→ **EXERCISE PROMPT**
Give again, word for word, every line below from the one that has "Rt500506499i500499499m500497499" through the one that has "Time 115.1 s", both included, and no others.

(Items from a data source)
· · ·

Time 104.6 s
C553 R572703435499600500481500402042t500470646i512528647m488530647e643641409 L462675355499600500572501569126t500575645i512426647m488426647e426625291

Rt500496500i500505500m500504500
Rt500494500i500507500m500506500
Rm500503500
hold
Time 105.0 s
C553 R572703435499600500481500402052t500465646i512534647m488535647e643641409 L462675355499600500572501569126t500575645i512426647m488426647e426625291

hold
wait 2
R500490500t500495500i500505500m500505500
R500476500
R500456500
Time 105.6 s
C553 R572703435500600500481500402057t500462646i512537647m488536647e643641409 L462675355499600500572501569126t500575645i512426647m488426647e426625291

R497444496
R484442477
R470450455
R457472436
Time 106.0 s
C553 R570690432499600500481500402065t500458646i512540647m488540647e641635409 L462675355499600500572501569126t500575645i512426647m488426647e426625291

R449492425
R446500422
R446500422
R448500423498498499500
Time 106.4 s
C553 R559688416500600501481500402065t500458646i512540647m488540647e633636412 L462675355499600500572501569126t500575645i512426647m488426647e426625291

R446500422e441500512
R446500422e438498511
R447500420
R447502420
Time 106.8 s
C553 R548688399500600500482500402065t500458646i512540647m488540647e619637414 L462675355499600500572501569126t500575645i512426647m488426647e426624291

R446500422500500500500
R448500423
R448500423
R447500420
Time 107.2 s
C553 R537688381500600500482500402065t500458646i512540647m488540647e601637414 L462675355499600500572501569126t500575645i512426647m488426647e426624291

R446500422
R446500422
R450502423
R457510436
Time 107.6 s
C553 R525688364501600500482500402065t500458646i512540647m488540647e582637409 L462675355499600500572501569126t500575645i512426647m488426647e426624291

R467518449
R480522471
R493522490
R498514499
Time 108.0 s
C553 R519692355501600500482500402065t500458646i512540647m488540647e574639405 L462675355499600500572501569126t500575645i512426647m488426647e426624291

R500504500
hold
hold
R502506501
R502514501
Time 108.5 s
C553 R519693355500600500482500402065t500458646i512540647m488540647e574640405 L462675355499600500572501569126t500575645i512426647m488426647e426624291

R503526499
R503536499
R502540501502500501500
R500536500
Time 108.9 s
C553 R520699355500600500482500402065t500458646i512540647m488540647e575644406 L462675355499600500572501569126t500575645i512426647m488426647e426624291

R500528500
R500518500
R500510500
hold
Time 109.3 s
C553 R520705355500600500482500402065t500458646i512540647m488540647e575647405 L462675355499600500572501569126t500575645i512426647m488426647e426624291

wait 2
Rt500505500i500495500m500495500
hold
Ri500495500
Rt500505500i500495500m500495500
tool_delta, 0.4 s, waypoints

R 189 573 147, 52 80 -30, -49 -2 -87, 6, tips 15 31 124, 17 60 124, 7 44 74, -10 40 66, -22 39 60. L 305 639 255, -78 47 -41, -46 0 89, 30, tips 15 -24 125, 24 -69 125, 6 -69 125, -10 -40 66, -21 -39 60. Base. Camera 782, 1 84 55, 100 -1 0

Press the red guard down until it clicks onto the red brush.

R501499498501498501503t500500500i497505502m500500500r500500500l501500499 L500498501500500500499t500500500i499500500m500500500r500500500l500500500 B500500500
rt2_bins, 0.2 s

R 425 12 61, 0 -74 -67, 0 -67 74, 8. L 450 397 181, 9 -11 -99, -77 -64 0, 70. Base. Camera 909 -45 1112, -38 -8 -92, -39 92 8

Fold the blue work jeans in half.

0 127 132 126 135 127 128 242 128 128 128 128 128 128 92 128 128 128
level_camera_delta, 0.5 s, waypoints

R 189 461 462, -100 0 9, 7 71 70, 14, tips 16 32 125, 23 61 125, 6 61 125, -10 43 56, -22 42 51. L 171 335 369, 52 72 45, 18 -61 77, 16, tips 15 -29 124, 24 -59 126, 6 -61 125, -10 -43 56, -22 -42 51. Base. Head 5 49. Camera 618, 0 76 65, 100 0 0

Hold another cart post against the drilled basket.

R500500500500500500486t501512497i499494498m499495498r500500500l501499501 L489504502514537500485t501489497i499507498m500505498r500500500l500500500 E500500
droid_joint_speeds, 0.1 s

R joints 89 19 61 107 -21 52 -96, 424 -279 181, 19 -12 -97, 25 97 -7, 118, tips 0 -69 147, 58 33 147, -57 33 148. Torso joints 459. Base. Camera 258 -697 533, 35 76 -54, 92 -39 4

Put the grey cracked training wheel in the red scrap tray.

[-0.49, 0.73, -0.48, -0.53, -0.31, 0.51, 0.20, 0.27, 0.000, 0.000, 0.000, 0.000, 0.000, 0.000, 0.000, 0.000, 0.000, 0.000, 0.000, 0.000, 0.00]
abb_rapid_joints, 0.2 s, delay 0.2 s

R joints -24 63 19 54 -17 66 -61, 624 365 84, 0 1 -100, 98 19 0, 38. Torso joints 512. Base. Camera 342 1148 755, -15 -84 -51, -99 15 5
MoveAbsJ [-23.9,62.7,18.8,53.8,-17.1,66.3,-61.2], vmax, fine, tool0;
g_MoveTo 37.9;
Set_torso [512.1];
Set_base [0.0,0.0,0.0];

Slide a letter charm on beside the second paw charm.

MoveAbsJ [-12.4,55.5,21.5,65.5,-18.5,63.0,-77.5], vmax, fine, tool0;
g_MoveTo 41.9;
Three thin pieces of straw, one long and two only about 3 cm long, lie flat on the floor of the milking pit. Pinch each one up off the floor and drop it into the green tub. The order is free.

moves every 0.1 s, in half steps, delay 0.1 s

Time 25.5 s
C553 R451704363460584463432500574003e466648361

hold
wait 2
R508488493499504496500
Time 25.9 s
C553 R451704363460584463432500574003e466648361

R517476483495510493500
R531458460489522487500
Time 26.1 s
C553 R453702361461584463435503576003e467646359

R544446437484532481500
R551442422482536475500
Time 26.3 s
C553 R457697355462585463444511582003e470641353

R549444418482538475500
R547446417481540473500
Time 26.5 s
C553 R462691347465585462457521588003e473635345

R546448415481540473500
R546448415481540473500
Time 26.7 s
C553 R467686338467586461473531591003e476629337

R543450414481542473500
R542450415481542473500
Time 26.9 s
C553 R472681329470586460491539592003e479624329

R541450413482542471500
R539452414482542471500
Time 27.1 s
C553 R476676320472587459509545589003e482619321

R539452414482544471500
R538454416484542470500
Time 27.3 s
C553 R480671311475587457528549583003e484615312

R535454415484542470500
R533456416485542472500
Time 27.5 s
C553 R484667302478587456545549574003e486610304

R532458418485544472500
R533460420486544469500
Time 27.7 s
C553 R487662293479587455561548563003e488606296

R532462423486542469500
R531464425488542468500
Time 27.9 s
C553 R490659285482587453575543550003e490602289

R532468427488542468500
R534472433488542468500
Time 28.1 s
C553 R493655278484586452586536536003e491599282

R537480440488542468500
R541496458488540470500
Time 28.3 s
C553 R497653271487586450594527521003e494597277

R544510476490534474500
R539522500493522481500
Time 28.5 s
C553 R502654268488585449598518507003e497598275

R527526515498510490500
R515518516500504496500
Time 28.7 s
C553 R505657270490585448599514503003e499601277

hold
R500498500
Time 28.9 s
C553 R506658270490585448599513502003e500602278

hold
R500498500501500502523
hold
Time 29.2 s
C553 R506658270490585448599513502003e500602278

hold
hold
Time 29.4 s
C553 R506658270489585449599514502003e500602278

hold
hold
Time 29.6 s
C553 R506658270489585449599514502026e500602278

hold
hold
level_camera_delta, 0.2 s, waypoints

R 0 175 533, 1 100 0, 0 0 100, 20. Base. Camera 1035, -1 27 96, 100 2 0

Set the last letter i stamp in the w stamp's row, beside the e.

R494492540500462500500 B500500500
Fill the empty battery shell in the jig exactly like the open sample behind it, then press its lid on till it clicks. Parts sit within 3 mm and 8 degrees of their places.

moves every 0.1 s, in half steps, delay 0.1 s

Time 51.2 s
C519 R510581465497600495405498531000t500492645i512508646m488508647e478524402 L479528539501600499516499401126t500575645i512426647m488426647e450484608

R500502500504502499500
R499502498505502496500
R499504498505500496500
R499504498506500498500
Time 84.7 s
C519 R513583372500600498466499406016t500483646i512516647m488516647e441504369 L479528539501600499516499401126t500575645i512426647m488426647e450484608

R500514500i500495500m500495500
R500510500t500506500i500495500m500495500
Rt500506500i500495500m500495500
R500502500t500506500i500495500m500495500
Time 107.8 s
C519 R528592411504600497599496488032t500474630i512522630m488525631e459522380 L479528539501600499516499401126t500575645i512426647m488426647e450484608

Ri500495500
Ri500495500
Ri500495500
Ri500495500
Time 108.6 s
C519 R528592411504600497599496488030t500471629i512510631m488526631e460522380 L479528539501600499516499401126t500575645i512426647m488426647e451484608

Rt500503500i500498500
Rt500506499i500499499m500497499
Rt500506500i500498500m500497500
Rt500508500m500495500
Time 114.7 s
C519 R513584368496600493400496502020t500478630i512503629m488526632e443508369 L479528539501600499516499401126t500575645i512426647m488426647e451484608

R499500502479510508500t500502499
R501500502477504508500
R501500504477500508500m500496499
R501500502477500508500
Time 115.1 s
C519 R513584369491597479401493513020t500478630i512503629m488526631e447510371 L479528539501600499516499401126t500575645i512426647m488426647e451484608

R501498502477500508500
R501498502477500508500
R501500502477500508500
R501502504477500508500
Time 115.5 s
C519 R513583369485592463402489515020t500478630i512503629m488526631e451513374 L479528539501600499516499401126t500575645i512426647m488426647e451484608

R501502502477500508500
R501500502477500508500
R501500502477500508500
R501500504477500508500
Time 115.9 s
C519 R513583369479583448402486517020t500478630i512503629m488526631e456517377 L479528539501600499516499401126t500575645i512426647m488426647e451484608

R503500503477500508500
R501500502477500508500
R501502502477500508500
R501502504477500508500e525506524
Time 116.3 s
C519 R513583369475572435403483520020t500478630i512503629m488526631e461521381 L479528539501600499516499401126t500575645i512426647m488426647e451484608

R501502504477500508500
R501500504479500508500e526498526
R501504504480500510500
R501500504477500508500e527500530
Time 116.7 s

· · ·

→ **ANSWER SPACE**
Rt500506499i500499499m500497499
Rt500506500i500498500m500497500
Rt500508500m500495500
Time 114.7 s
C519 R513584368496600493400496502020t500478630i512503629m488526632e443508369 L479528539501600499516499401126t500575645i512426647m488426647e451484608

R499500502479510508500t500502499
R501500502477504508500
R501500504477500508500m500496499
R501500502477500508500
Time 115.1 s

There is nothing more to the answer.